Tears filled her eyes as she kissed the picture and held it to her heart,
repeating some phrase over and over. I asked what she said, and was told:
"Round eyes, round eyes." She had never seen anyone with such round, blue
eyes.
Places of worship
Our next stop was the "Tower of the Juche Idea" or "Tower of Self-Reliance."
Rising 170 meters above Taedong River in downtown P’Yongyang, the tower was
built in honor of the Great Leader’s 70th birthday in 1982. It contains more
than 250,000 quarried stones, one for each day of his life. "Juche," otherwise
known as "Kim Il Sungism," is the political philosophy of self-sufficiency and
self-determination that Kim sought to export to other developing nations.
There is a large inscription at the base of the tower that we asked to have
translated. It read "Man is the Master of All Things."
The extent to which the Great Leader is worshipped became more fully apparent
when we visited the Presidential Palace, where Kim Il Sung lies in state.

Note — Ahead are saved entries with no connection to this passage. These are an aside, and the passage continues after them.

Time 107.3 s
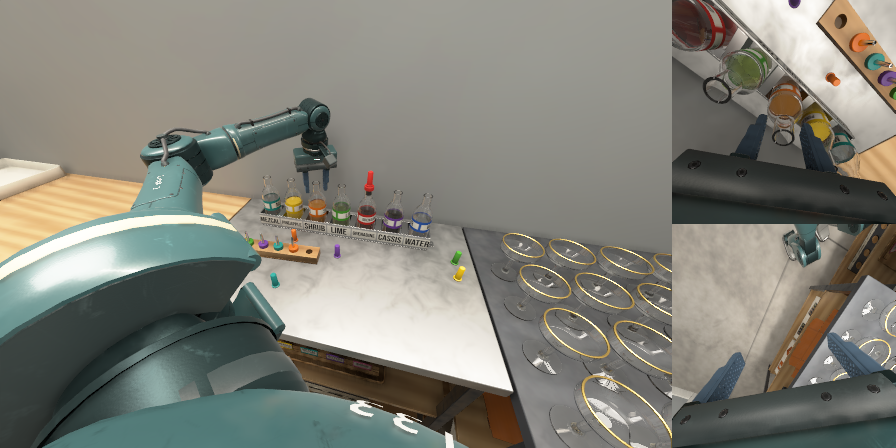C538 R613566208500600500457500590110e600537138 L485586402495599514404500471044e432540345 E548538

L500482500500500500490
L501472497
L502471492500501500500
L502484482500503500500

A 1-kilometer moving sidewalk encased in a marble entry hall delivered a
constant stream of visitors to the palace. After passing through a wind
tunnel intended to "dehumidify and disinfect" us, we stood before Kim’s body,
enclosed in glass and bathed in the glow of spotlights recessed into the
marble ceiling. We circled the bier slowly, pausing to bow at Kim’s feet and
sides.
That evening on state television, the lead story of the "newscast" showed
highlights of the day’s visitors to the palace.

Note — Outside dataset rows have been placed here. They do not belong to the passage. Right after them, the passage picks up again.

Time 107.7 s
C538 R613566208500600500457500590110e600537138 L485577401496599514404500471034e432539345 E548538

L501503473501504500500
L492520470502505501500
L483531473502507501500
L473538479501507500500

On our last day in North Korea, we were finally able to visit one of the
affected areas. As we boarded the van for a journey up the western seaboard,
Han cautioned, "It will not be possible to make pictures from the moving
vehicle."
We turned off the highway onto a country road, passing columns of young
school children in dark blue uniforms, book bags on their backs, marching down
the road with shovels slung over their shoulders. Oxcarts pulled wagons loaded
with cabbage, and a middle-aged woman stooped beside the road to pick the few
dandelion greens growing among a pile of rocks.
As we went down the back side of a railroad crossing, our van bottomed out
with a thud. Transmission fluid poured from a hole in the pan. Knowing we were
a couple of hours away from help or another ride, I offered a silent
photographer’s prayer of thanks for this opportunity and jumped from the van,
cameras in tow.
However, Han cut me off with the familiar words that summed up my visit.
"It will not be possible to make photographs here."